打撃が効果ないと思うや否や、今度は何と、姫華の身体を両手で押して引き剥がそうとし始めた。

ブライアンは、両脚で地面に踏ん張り、両手で姫華を全力で押す。
しかし、ブライアンの全身全力よりも、姫華の腕力の方が上回っているのは最早、明白だった。
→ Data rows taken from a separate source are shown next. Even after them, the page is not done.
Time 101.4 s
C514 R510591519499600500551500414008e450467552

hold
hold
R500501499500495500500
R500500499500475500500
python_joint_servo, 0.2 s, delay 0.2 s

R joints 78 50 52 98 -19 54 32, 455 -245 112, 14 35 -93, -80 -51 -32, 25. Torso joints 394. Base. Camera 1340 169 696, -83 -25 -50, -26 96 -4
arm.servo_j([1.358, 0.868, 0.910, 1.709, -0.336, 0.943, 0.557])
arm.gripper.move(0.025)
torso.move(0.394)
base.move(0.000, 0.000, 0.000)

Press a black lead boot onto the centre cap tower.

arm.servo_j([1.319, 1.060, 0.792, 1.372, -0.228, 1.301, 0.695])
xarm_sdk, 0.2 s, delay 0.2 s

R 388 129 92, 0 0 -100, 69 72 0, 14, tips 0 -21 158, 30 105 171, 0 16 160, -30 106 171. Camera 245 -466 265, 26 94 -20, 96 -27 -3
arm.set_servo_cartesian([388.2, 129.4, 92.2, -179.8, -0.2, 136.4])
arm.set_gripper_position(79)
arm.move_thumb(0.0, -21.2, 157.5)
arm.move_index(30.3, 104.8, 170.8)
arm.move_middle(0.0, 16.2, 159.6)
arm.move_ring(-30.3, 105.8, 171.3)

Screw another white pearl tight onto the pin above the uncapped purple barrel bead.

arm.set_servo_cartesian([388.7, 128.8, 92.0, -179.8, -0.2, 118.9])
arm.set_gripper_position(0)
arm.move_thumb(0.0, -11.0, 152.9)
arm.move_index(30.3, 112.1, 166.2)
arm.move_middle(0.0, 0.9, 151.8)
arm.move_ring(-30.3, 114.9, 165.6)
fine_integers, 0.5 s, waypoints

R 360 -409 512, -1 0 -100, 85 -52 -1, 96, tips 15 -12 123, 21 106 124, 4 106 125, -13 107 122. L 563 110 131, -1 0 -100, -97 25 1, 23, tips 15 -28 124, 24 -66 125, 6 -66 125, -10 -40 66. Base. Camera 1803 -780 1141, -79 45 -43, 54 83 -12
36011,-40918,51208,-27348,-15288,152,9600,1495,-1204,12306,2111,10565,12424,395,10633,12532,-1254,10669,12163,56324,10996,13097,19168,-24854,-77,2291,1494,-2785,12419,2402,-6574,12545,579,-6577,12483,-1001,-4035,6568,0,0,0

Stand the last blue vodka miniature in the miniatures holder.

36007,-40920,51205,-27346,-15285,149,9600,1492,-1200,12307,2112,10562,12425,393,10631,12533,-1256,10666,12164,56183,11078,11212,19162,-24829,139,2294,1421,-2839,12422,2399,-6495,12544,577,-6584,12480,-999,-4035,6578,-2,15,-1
既に、鉄棍はブライアンの腹筋に減り込んでいる。苦しさからか、ブライアンの顔が紅潮している。
そんなブライアンはお構いなしに、姫華は規則正しいペースで鉄棍を締め上げて行く。

あまりの苦しさにブライアンは地団駄を踏み、駄々っ子のように暴れ、最早まともな抵抗も出来ない。
鉄棍は、腹筋だけでなく背骨をも締め上げていたのだ。まるで、大蛇が獲物を締め上げるかのように。

ボキボキッ・・・グジュ・・・グジュジュ・・・

背骨が折れ、"中"から"中身"が潰れるような音が聴こえて来た。
それと同時に、ダーッと大量の鮮血がブライアンの口から零れ出して来た。

「キャッ」
吐瀉物を避けるように、姫華はつい、鉄棍を持っていた手を放してしまった。

ドサッ。

砂時計のように無理矢理、胴体を変形させられたブライアンが前のめりに倒れ込んだ。
結果的とはいえ、命乞いをしたブライアンが三人の中で唯一、前のめりに斃れたのは皮肉なものだ。

結局、最後の最後まで、いつも通りの横綱相撲だった。
姫華らしい、完膚なきまでの試合運び。


ワァァァァァ!!! という、地鳴りのような歓声。

行くな、行かないで、というような悲鳴のような叫び声も聞こえて来る。

姫華は、少し名残惜しそうに、それでも嬉しそうに声援に応える。



歓声は、いつまでも鳴り止まなかった。